The fragment isolation gel from both the Anna and Hilgarth protocols showed the three fragments on the left, (Anna left, Anna tet, and Anna right) were very distinct although not showing a very high concentration in the left and right, but all three had minimal to zero ghost banding. The Hilgarth fragments, the right three fragments (Hilgarth left, Hilgarth tet, and Hilgarth right) were riddled with obvious ghost banding, the least offensive being the left, but the right fragment showed signs of previous issues that had troubled us in prior reactions last week. It was yet again stuck in the well with significant smearing, indicating secondary structure of some kind. Tet was also heavily smeared and not as distinct in comparison to the Anna tet fragment isolated (Figure 2). 

Figure 3 shows the three Annna fragments loaded in high volume to prepare for gel excision. No bands besides the desired fragments are seen, but primer pooling is suspected (left, tet, right)

Figure 4 is the results of gel excision cleanup of the three Anna fragments to go into overlap PCR. 

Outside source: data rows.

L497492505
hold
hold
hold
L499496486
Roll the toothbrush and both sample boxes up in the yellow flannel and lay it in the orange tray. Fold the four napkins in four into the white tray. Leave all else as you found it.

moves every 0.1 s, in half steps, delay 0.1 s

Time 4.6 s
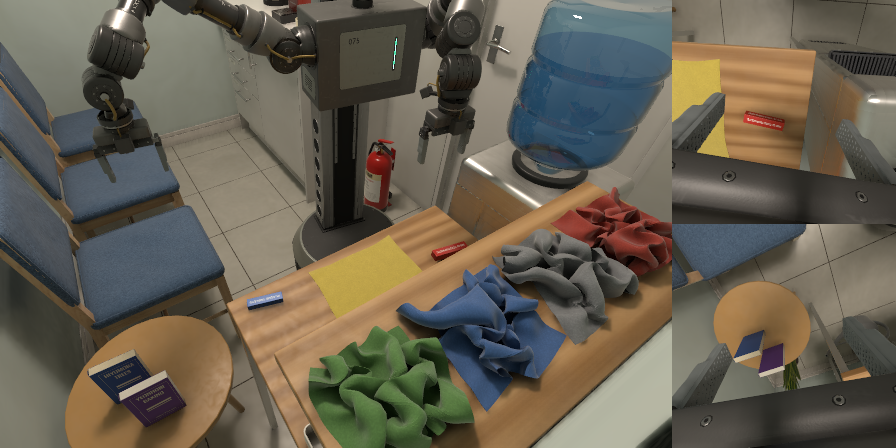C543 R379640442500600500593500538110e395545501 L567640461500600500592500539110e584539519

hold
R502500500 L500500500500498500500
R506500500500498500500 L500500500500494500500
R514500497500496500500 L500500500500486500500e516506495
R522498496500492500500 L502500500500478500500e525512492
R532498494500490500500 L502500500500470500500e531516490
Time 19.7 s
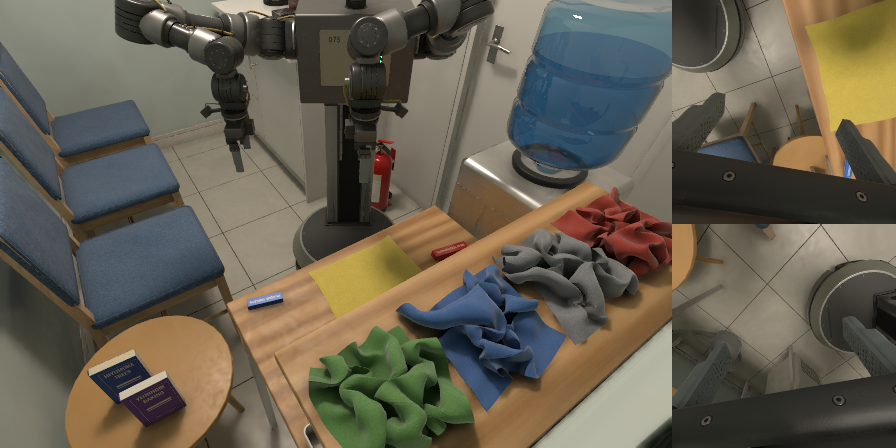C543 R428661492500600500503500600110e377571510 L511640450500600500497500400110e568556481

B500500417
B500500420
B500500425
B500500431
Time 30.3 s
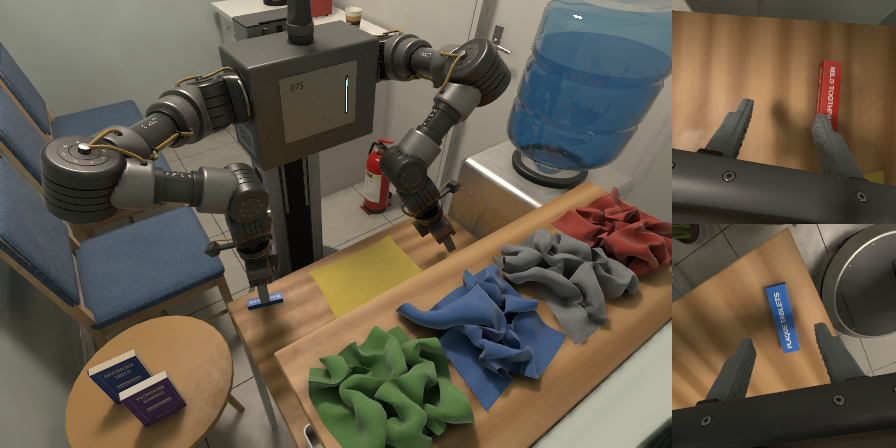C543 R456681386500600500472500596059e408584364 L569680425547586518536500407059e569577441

                Ng/ul        260/280        260/230

Left            9.1            1.95            0.35

Tet            11.5            1.88            0.77

Right        5.6               1.93            0.03

Discussion: 

It has clearly been determined due to the results of this week that Hilgarth is not a viable protocol for our three part fragment overlap. It seems as though that touchdown PCR conditions are likely preventing us from getting decent results from that protocol, but it is difficult to say that the amount of template DNA loaded did not affect the fragment isolations as well. It seems that the Hilgarth team was likely working with fragments that had an overall higher working temperature, as opposed to our fragments that will amplify at 60 degrees Celsius but have homologous regions that prefer overlap at around 36 degrees Celsius, unless otherwise determined with the heat gradient completed this week. This determination was crucial for further success, and the Anna protocol will be used going forward entirely. Since we have previously seen the overlap of left and tetr/a from Anna in weeks past, it will be interesting to evaluate if a heat gradient can show a way to optimize overlap efficiency and produce a two part assembled fragment that can be added to the right fragment to complete the three part plasmid. Although we have had many difficulties, it seems as though success is on the horizon given that we know understand which protocol needs to be utilized for results. The greatest challenge may be the gel excision process that does decrease overall yield of fragments with only a 50% recovery rate, but there is a chance this step can be removed due to such a high efficiency of our primers with almost no nonspecific binding during fragment isolation.  

Sources:

1. Anna Behle 2019. Overlap extension PCR. protocols.io https://dx.doi.org/10.17504/protocols.io.psndnde

2. Hilgarth RS, Lanigan TM. Optimization of overlap extension PCR for efficient transgene construction. MethodsX. 2019 Dec 4;7:100759. doi: 10.1016/j.mex.2019.12.001. PMID: 32021819; PMCID: PMC6992990. Modified GCC Biotechnology 2022.